Thursday, February 4, 2010

Feb. 4 2010

We started out the day today a bit late because our driver, Andre, got caught in a huge demonstration. A huge crowd of people was demonstrating and screaming about the fact that not everyone is getting aid. I have no idea if this was reported in the US news, and I'm guessing if it was, it was blown out of proportion. According to Andre, people were really angry but there was no violence and no destruction of any kind. They just wanted to have their voices heard and that essentially what they did. By the time we hit the streets it was over.

We drove around the city to see different sites for a bit. Every time you think you've become numb to the destruction, something else comes up around the corner and smacks you down. I was shooting on one street and an elderly man took us down an alleyway to see why was left of his house, which was essentially nothing. It's heartbreaking to see. His family was using buckets to try to clear away debris in an attempt - I'm assuming - to reclaim anything they can. Imagine losing everything in an instant.

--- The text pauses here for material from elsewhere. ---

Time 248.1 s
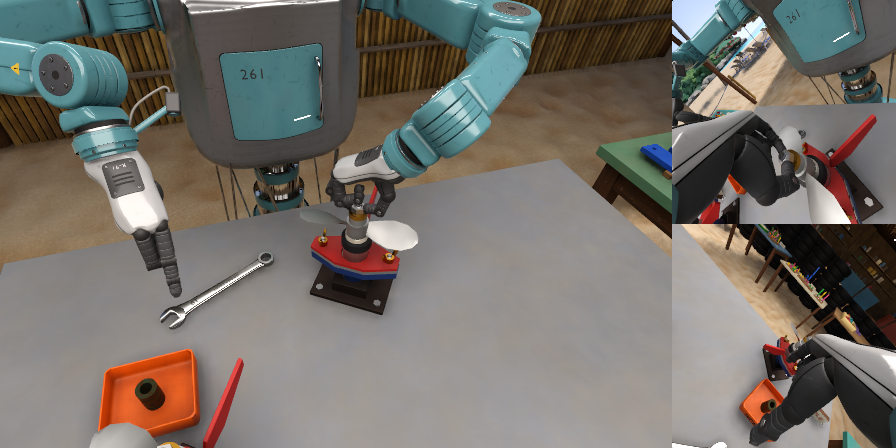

We then met up with Joia the medical director for PIH and sat in on a meeting with the Minister of Public Health. Most of it was in Creole but essentially he was talking about how happy they were to have PIH involved and how once they were part of things stuff gets done. Joia reminded him that their hope is to help them get to the point where they aren't even part of he picture anymore.

After the meeting I made a phone call to Shalhevet the school I work at in Los Angeles. Unfortunately, it was short as we had to run but they played it over the loudspeaker at an assembly and it was nice to hear all the folks there clapping when I was done. Sorry I couldn’t talk longer!

We then headed to one of the mobile clinics that has been set up that was absolutely mobbed. One of the PIH workers wanted to show Joia another tent city they were going to be setting up in and so they started to walk with me hand holding a camera in front of them walking backwards like I'm used to. Sadly for me, the walk was about a mile and a half! But just when I was starting to feel sorry for myself, I swing around and saw where we were going. It's one of the larger tent cities and based on the birth rate they are seeing, they estimate the population to be between 15 and 20 thousand. Imagine 20 thousand people living cramped together with no sewage, no electricity, nothing except a few possessions and the wood and sheets that form the walls. It's really more like a sheet city.

We followed Joia for a while and then when she was done, we went off on our own to shoot video of the city. Now consider what you have heard and seen on the news about these cities and then listen to the truth. Scott and I walked through these tents that are cramped together by the thousands with about 6 inches in between and not once felt on danger for the 45 minutes or so we wondered around. We had no interpreter and were constantly welcomed and were even invited into a few peoples homes which we took advantage of. It's amazing how people are proud to show what they have done and yet at the same time you can see the trauma on many of their faces at the same time. I know that seems odd but it's all there.
We rounded one corner to find this elderly gentleman working away on an old foot operated sewing machine. He was a tailor and was fixing shirts on the dirt floor in front of his tent surrounded by everyone and working away.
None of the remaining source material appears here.